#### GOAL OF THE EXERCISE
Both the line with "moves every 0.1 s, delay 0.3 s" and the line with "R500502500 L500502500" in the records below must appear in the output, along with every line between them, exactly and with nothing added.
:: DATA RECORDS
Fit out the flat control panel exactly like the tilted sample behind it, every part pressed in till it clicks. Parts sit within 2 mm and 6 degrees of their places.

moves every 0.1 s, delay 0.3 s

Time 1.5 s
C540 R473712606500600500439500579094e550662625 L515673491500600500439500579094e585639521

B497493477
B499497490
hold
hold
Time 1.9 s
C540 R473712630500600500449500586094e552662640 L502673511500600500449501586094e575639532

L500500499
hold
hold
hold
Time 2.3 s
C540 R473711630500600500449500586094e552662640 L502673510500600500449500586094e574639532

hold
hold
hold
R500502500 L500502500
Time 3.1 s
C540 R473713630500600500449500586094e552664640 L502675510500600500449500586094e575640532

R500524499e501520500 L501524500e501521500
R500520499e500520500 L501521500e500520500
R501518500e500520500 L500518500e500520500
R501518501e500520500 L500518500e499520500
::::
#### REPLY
moves every 0.1 s, delay 0.3 s

Time 1.5 s
C540 R473712606500600500439500579094e550662625 L515673491500600500439500579094e585639521

B497493477
B499497490
hold
hold
Time 1.9 s
C540 R473712630500600500449500586094e552662640 L502673511500600500449501586094e575639532

L500500499
hold
hold
hold
Time 2.3 s
C540 R473711630500600500449500586094e552662640 L502673510500600500449500586094e574639532

hold
hold
hold
R500502500 L500502500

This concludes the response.